Dağdaş: 1924 Anayasası partili Cumhurbaşkanına izin veren bir anayasaydı. 1947'ye geldiğimizde Demokrat Parti kongresini topladı. Şunu yaptı, yani Sayın Cumhurbaşkanının AKP yetkililerinin hep örnek aldığı Demokrat Parti aldıkları kararda şöyle dediler. Demokrat Parti Genel Başkanı, Cumhurbaşkanı olduğunda anayasada imkân olmasına rağmen Demokrat Partili Cumhurbaşkanı Celal Bayar partisiyle ilişiğini kesti. Anayasada hakkı olmasına rağmen siyasi bir etik kararı alarak bunu uyguladılar. Sayın Cumhurbaşkanı kendisinden önceki dönemleri hep Türkiye'nin kayıp yılları olarak saydığında Millî Şef vurgusu, tek adamlık, dikta vurgusu yaptığı o tarihleri dikkate alarak söylüyorum. Kendilerine referans aldığı Demokrat Parti bu kararı aldı iktidar oldu.
-Partili Cumhurbaşkanının çok geniş yetkileri ve yürütme, yasama ve yargıya tam hakim olma durumu hakkında neler düşünüyorsunuz?
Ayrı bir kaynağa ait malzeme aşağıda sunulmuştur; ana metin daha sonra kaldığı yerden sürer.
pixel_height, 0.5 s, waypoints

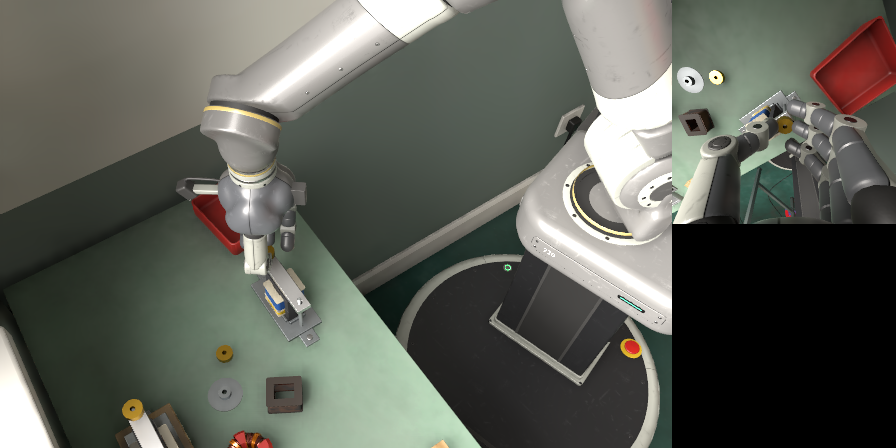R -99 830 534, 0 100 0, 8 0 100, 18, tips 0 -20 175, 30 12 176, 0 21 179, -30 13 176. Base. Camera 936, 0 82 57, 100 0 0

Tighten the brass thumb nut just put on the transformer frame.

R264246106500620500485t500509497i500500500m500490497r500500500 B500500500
Dağdaş: Önümüzdeki soru şu; mevcut anayasamızda Türk Milleti egemenlik hakkını TBMM eliyle kullanır ibaresi var.16 Nisan'da önümüze getirilen anayasa teklifinde Türk Milleti egemenlik hakkını seçilmiş cumhurbaşkanı eli ile kullanır dayatması var. 16 Nisan bu işin dönüm noktasıdır. Buradan eğer ''Evet'' çıkarsa egemenlik hakkı kimin? Yani Türk Milleti dediğimizde egemenlik hakkını bir kişiye teslim ederse bunun arkasından gelecek olan soru egemen millet kimdir?
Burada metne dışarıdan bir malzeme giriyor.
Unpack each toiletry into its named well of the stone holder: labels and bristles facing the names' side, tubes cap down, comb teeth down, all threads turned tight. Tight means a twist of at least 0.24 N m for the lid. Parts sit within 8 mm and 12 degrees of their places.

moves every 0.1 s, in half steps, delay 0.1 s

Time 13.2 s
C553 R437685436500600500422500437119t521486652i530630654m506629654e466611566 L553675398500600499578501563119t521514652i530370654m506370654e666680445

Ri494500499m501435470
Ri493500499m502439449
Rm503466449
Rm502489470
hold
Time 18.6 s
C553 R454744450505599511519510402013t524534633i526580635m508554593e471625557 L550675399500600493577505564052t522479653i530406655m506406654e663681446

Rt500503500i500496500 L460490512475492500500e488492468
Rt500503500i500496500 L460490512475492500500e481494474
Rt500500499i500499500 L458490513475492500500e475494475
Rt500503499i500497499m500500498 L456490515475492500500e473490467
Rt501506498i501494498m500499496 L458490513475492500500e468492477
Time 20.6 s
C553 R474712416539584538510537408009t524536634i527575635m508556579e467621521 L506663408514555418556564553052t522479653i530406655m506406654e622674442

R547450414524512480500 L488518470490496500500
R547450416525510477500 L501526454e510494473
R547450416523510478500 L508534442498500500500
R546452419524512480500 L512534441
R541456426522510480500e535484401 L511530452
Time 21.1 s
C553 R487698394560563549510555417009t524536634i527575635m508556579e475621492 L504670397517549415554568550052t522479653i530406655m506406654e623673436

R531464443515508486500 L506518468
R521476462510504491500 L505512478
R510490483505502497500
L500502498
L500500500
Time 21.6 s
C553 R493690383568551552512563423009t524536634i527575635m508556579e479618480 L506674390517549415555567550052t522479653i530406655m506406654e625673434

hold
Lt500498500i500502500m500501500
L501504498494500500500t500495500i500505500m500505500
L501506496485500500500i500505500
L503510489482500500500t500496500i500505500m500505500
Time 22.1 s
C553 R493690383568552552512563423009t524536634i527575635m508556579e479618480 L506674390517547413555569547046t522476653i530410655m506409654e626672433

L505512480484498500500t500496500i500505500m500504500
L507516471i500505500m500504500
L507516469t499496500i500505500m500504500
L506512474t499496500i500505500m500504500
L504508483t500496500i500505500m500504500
Türkiye Büyük Millet Meclisi'nin Genel Kurul salonunda yazılı olan Egemenlik Kayıtsız Şartsız Milletindir ilkesi Egemenlik Kayıtsız Şartsız Başkan'ın olacaktır.
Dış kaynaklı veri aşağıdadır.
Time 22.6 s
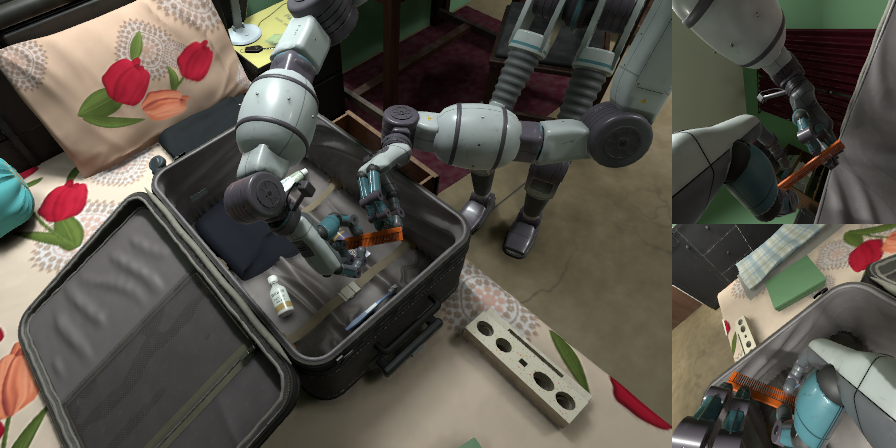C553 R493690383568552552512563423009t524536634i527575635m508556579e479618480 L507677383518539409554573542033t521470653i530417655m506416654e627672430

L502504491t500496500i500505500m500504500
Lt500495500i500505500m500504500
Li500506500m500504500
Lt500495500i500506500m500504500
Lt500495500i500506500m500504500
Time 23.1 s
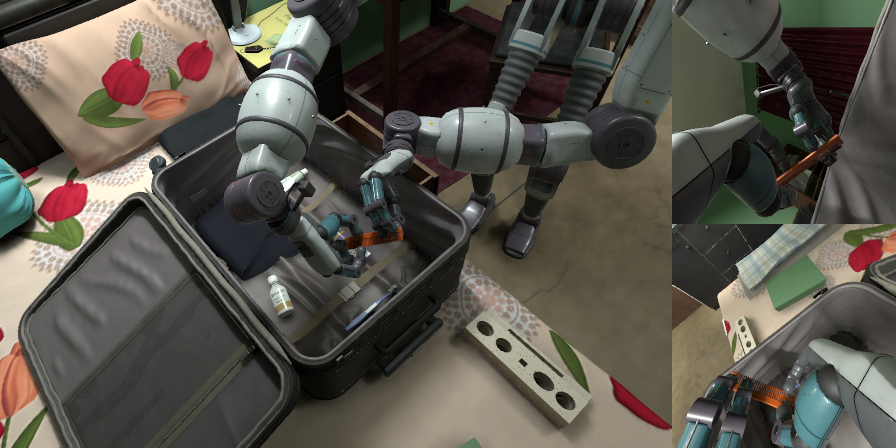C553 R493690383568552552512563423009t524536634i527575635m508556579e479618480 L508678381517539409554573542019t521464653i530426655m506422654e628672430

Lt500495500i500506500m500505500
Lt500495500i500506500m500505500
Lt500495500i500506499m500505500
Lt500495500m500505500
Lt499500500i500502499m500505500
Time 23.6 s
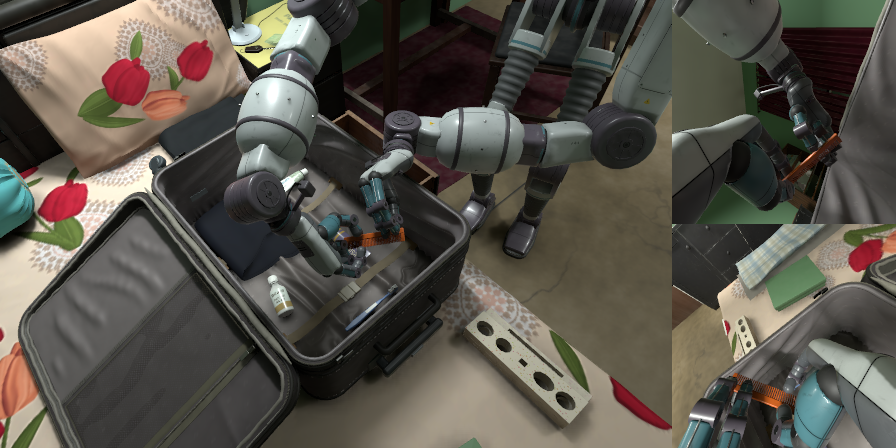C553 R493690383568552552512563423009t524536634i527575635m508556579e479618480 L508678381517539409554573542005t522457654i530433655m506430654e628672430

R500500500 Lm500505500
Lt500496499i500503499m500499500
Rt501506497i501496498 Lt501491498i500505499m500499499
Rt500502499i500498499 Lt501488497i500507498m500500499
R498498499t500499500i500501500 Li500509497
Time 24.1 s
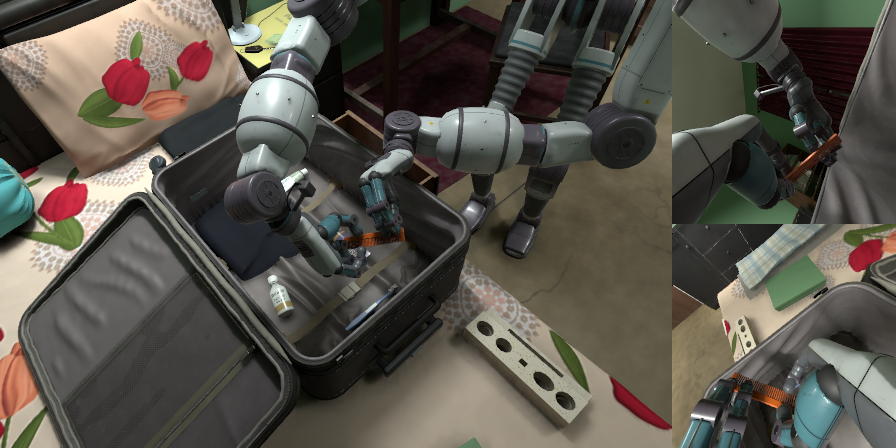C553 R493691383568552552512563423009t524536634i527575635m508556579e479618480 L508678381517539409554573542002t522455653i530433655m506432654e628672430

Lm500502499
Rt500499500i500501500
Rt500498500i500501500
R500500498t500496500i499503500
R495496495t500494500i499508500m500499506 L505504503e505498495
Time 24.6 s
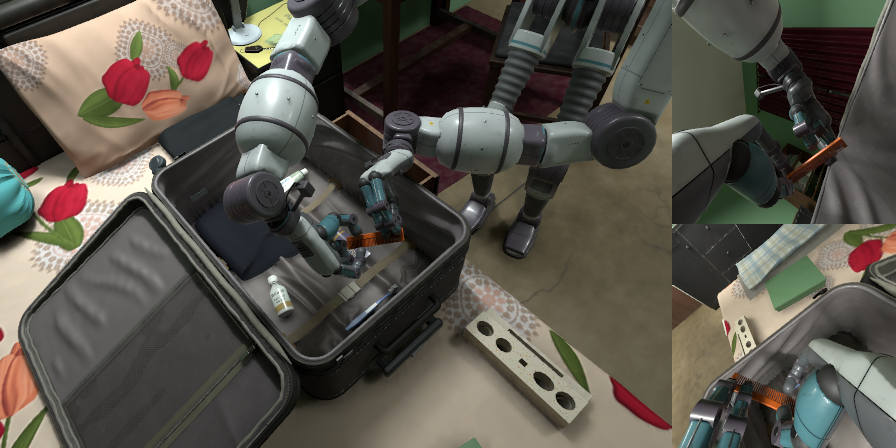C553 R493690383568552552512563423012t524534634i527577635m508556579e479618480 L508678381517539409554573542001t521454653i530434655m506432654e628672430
Sayın Cumhurbaşkanı bir türlü Türk Milleti dememiştir. Türkiye'nin federasyona evrilmesinin başlangıç noktasıdır. Buradan önümüze gelen belki 16 Nisan'da akıllara gelmeyen ama gerçekte üzerine kafa yormamız gereken hal bence 16 Nisan, "Lozan mı, Sevr mi?" oylamasıdır. Bu Sayın Cumhurbaşkanının arzusuyla onun isteğiyle ortaya çıkan bir hal olarak önümüzde durmuyor. Bu süreç Sayın Cumhurbaşkanına da dayatılan Büyük Orta Doğu Projesi'nin ortaklarının dayattığı bir haldir. Bir tuzak olduğu kanaatindeyim.
-Bu durumda 16 Nisan bir parti seçimi değil, Türkiye'nin geleceğinin oylaması mıdır?
Dağdaş: Hangi partiden olursak olalım özellikle AKP seçmeni arkadaşlara sesleniyorum. Sayın Cumhurbaşkanını da Türkiye'yi de muhafaza etmek korumak istiyorsak; parti rozetimizi aşan bir duyguyla gidip burada Hayır oyunu kullanmak, Hayır tercihini yapmak zorundayız. Kaygılarımız eğer ortaksa kaygıları ortak olanların. Parti rozetleri 16 Nisan'a kadar silikleşmiştir. Hepimiz akıl, irfan ve vicdan partisine 16 Nisan'a kadar üyesi olmak zorundayız. 17 Nisan'da parti rozetlerimizi şanla şerefle yeniden takabiliriz. Kaldı ki AKP'li seçmen kardeşlerime sesleniyorum. Burada 16 Nisan'da hükümet ya da cumhurbaşkanlığı oylanmıyor. 17 Nisan sabahı kalktığımızda Sayın Cumhurbaşkanımız görevine devam edecektir, hükümet de aynı şeklinde görevine devam edecektir. Ülkenin içinde bulunduğu ağır buhranlı halden çıkış için hepimizin tıpkı 15 Temmuz'da olduğu gibi bir birliktelik beraberlik ruhuyla Türkiye'nin ağır yükünü ortadan kaldırmanın yolunu arayacağız.
16 Nisan, tarihsel sürece bakıldığında Türkiye Cumhuriyeti'nin en önemli randevusudur. Bu randevuda merkeze koyacağımız şey Cumhuriyettir, Devlettir, Memlekettir, Geleceğimizdir. Bu randevuda siyasi partilerimizden ideolojilerimizden azade bir karar vermemiz söz konusudur.